The first years of operation were difficult, with too little revenue. Revenue from mail freight eased the burden, but at the general meeting in 1858, proposals were made for the dissolution of the company. A decision in the Norwegian Parliament Stortinget on state subsidies for private steamship was a turning point. At the same time, Stavanger was developing rapidly. The herring industry was good, which laid the foundation for much of the future shipping and the prosperity of trading. In 1867 DSD got its second ship, the 125 feet long steamship "Stavanger". In 1869, the steamship "Haukelid" followed and the year after the steamship "Skjold". After this "Ryfylke" was taken out of regular operation and used as a reserve ship. From then on, the company was profitable.

In recent times, DSD has had a number of difficult years behind it. From 2011 to 2015, the traditional Stavanger company had a total pre-tax loss of NOK 770 million. In 2016, the results were positive for the first time since 2010, with pre-tax profit of NOK 71.8 million. The reason for this was a significant improvement in revenue by the ferry company Norled, and also improvement by DSD Shipping.

2017 was even better, as the DSD Group had a turnover of NOK 5.9 billion, an increase of 70 percent from NOK 3.5 billion the year before, and a pre-tax profit of NOK 68 million. The reason for the enormous growth was that DSD became a sole proprietor of the Tide bus company in 2017, which was subsequently made a subsidiary of the group, and that Nor Lines AS, had been sold to the shipping company Samskip.

In May 2019, DSD decided to sell Norled AS to CBRE Group and CapMan for an estimated 3-4½ billion NKR. Norled is one of Norway's largest maritime and passenger transport companies, operating ferry and express ferry routes in fjords and along the coast of Norway.

==Company logo==

House flag of Det Stavangerske Dampskibsselskap

The flag and the motif that DSD uses as a logo dates back to 1903. The company's employees were invited to make suggestions for a flag and a draft designed by chief mate Ommund Thingbø won. It is unclear where Thingbø picked up the idea, but the base was the three red rings that were painted around the chimneys of all the ships that Det Stavangerske Dampskibsselskap operated. At that time it was also common with stars in the flag, which became an element in the motif.

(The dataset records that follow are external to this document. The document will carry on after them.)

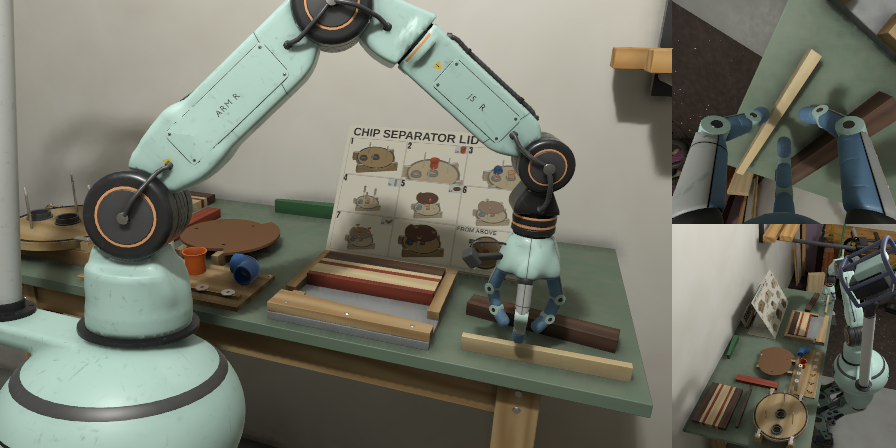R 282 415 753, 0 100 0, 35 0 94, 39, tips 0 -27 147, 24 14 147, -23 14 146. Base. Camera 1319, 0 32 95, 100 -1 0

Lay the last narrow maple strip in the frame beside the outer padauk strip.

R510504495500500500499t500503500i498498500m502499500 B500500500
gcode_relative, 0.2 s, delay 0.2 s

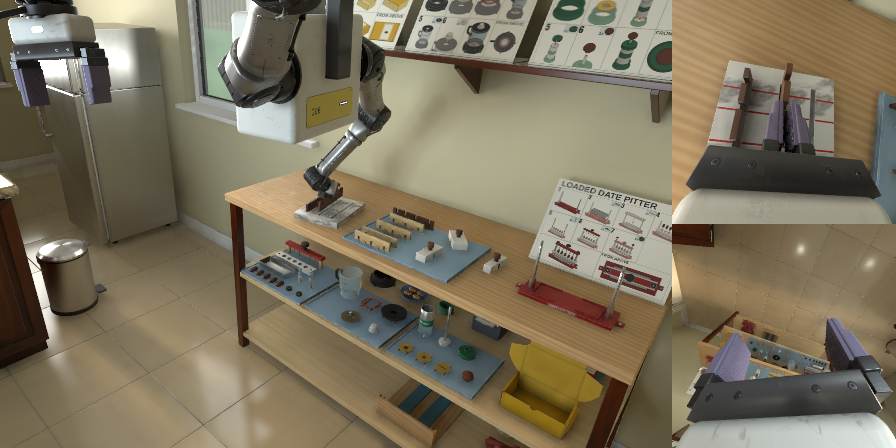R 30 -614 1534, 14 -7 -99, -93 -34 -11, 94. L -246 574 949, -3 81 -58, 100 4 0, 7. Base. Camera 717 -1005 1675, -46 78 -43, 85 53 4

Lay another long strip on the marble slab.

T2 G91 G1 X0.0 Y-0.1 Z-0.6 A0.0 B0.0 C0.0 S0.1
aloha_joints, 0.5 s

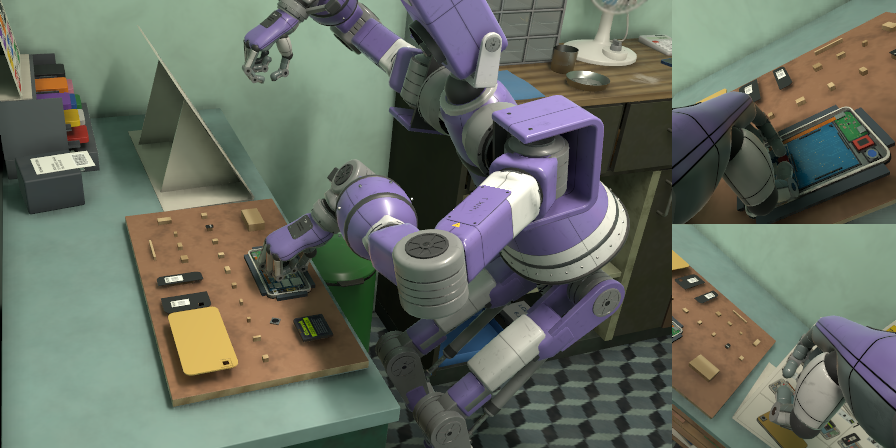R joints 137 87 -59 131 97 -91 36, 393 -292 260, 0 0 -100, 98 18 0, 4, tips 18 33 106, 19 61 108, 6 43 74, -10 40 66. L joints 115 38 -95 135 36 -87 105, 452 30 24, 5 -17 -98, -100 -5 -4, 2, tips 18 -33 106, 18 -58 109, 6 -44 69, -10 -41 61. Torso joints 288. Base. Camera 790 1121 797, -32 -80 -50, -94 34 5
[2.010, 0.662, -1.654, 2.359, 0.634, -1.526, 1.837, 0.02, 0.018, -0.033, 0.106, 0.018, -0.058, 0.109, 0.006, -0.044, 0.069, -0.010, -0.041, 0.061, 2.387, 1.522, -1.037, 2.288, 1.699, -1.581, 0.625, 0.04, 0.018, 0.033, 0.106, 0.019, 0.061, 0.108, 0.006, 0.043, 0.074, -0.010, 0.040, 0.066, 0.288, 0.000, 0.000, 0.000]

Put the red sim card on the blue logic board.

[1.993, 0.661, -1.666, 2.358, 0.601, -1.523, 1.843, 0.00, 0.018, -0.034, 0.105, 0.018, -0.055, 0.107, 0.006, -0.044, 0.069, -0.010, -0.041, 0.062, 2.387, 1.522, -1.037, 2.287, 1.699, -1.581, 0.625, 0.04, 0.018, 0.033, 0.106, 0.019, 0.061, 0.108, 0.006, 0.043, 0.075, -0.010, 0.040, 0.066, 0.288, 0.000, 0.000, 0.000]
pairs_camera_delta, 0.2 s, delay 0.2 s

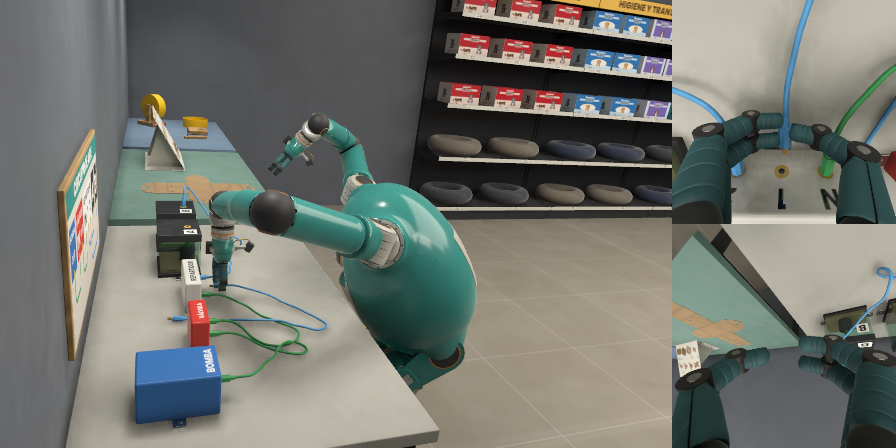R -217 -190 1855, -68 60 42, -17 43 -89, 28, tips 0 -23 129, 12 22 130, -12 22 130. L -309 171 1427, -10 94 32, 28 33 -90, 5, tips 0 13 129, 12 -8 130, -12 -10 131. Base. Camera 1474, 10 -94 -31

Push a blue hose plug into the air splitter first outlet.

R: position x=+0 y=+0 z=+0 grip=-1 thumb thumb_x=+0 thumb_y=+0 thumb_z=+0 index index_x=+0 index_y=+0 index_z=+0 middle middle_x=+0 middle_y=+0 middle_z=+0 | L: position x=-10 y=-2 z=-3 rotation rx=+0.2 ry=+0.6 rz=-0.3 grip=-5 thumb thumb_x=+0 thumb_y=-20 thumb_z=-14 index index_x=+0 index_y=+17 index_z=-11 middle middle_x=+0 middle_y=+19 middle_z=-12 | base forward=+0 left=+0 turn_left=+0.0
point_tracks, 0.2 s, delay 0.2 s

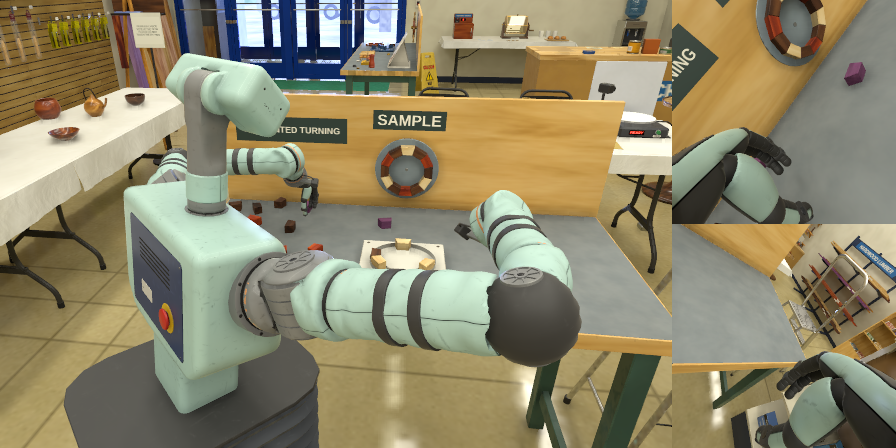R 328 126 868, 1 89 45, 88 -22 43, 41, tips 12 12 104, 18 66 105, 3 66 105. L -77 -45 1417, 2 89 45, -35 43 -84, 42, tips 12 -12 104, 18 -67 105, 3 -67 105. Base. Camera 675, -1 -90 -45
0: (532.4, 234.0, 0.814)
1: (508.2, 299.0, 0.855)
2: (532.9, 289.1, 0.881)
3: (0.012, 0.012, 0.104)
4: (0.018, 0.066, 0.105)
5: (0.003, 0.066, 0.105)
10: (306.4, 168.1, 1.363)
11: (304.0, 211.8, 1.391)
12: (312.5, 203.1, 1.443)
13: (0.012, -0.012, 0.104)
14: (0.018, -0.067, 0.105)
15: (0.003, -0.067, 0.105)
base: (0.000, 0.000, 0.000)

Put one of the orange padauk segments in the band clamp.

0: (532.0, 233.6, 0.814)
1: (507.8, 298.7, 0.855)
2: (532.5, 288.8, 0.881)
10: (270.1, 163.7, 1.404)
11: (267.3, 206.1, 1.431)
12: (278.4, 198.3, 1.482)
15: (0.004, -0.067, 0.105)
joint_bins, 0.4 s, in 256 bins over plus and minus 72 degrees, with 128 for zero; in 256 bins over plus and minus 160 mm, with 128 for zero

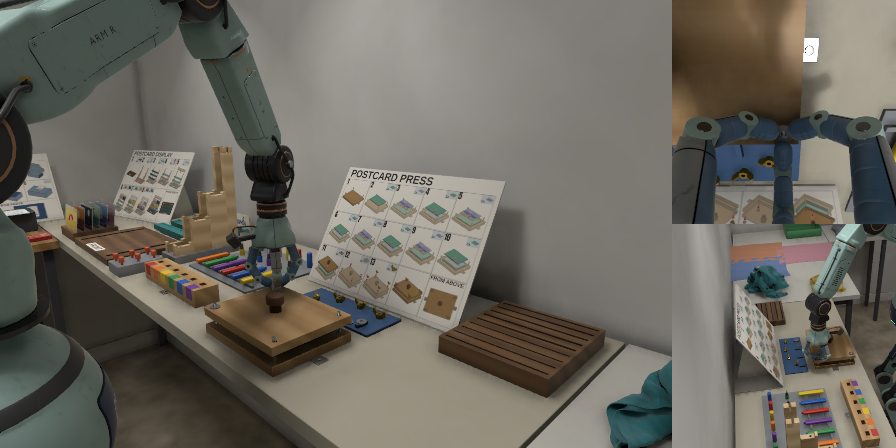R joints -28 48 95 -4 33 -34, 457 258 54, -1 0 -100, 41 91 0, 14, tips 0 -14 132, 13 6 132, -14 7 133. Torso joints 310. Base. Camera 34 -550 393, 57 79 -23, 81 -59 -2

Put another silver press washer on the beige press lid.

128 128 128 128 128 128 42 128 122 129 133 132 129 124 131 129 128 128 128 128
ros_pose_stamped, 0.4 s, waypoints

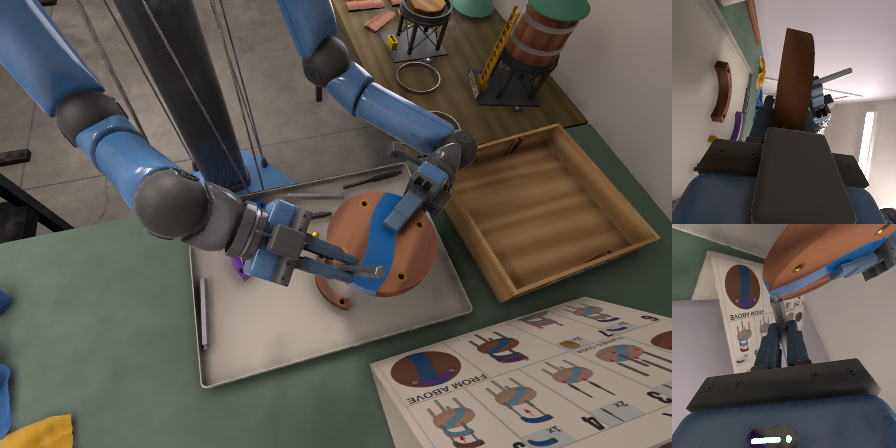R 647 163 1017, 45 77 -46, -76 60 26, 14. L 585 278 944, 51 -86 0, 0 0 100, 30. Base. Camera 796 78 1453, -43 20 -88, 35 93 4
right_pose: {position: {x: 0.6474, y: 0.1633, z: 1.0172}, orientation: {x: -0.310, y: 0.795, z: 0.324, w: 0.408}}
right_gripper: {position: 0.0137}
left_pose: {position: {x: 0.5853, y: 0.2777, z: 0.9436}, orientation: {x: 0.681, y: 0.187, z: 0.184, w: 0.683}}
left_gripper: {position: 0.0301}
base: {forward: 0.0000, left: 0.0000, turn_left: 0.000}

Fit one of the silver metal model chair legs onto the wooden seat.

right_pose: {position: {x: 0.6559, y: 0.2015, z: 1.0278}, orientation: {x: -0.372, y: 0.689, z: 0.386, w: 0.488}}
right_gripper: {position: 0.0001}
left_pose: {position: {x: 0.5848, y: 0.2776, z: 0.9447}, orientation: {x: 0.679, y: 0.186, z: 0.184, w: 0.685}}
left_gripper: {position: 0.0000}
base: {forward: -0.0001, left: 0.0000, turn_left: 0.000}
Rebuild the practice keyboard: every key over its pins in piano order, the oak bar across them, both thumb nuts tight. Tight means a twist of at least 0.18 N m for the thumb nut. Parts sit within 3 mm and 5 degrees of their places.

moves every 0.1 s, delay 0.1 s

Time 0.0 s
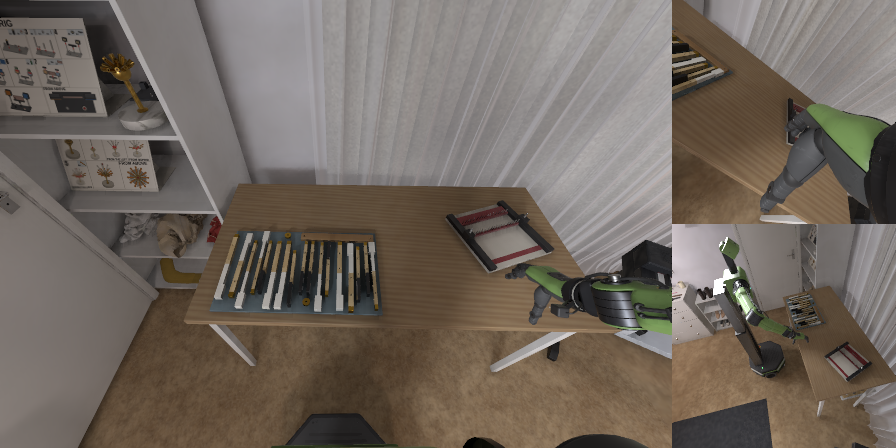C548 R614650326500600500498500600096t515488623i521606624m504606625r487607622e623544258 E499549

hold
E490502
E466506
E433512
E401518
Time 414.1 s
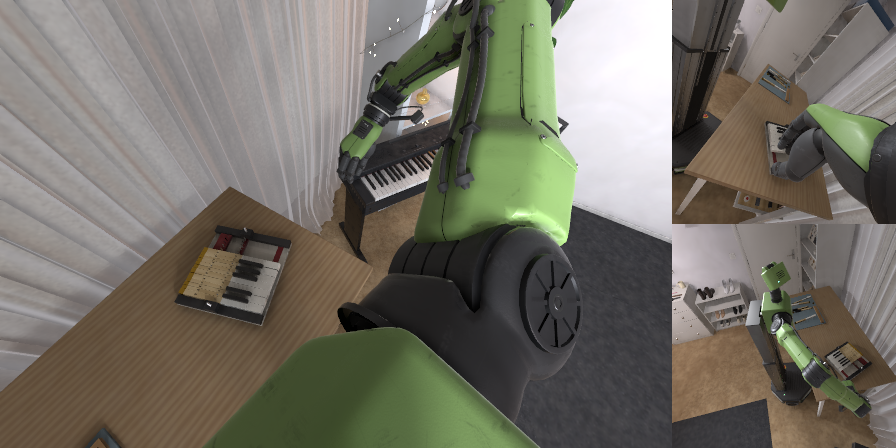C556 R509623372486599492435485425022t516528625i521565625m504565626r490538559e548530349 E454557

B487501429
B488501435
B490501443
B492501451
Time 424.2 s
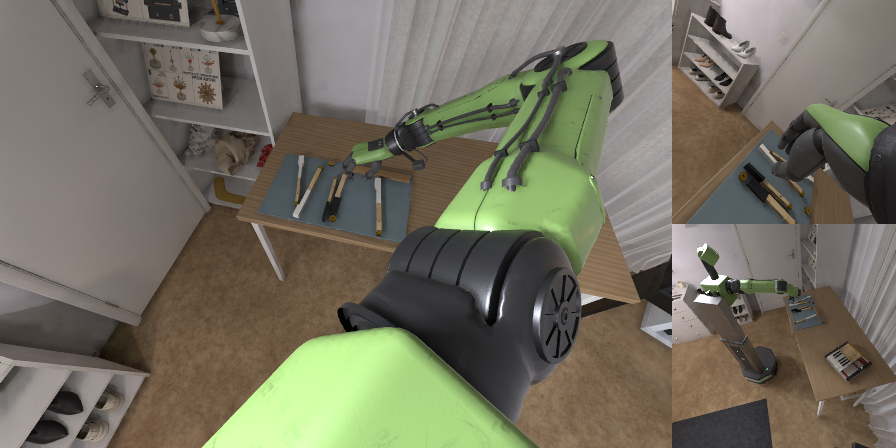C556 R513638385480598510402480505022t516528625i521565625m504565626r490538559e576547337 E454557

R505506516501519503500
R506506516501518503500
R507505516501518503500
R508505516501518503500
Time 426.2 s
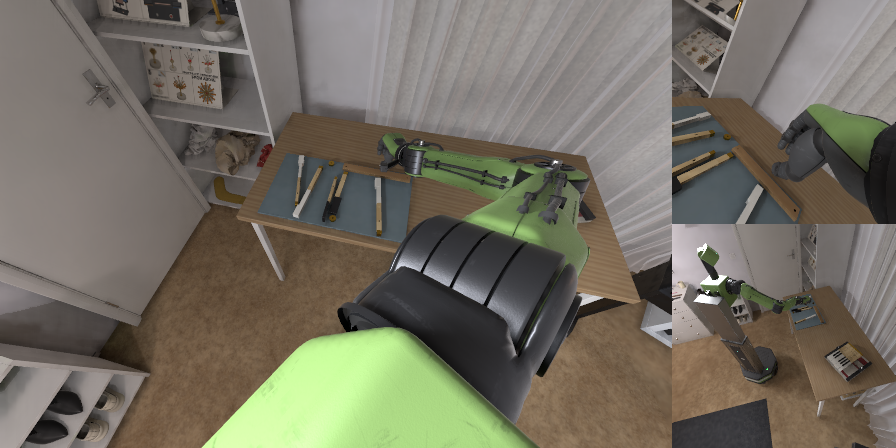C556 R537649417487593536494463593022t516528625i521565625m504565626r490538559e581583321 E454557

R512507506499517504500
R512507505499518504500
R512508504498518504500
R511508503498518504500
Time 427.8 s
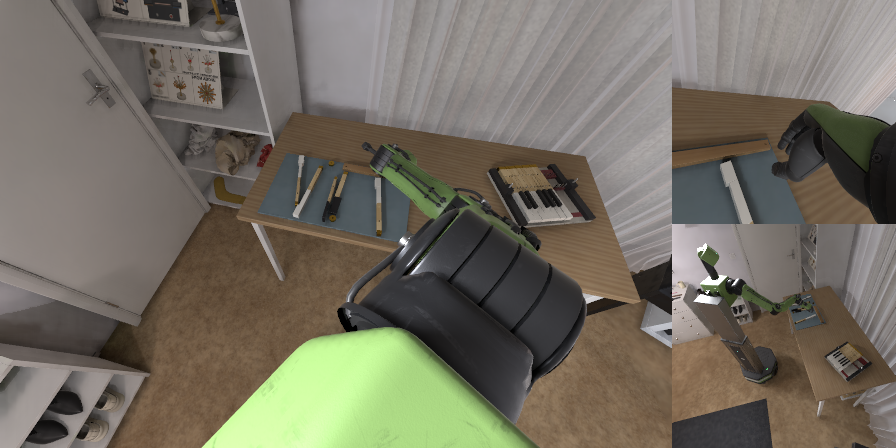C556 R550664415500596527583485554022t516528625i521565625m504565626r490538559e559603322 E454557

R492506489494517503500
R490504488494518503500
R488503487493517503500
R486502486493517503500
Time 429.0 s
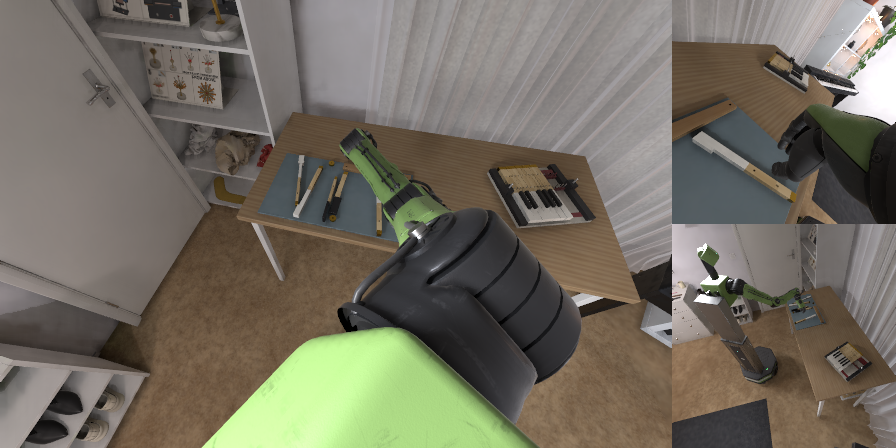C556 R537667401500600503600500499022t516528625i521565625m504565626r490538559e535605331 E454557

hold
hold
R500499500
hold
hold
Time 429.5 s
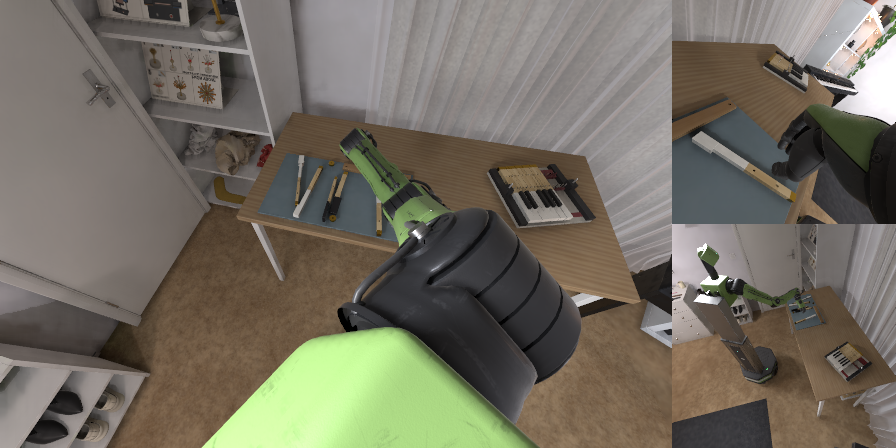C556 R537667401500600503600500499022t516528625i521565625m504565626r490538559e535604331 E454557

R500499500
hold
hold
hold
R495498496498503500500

The flag has led to some controversy, as it is almost identical to the flag of the U.S. territory of Puerto Rico. At two occasions, Puerto Rico has formally requested Det Stavangerske Dampskibsselskap to get the company to change the flag, the first time through the Norwegian Ministry of Foreign Affairs during the 1950s. Lawyers have ruled that since the flag was in use many years before Puerto Rico formally got theirs, there is no violation of international rules. The flags are also not quite the same as the star of the company's flag tilts slightly compared to the star on the flag of Puerto Rico. Although the design of the Puerto Rican flag is actually eight years older than the flag of DSD, it was not officially approved as a national flag until 1952 (because of a now-repealed federal law that banned the flying of Puerto Rico flag, largely seen as an attempt by the U.S. government to suppress Puerto Rican identity and the Puerto Rican independence movement). Puerto Rico is also not an independent and sovereign state, and their flag can only be hoisted on official buildings along with the American Stars and Stripes.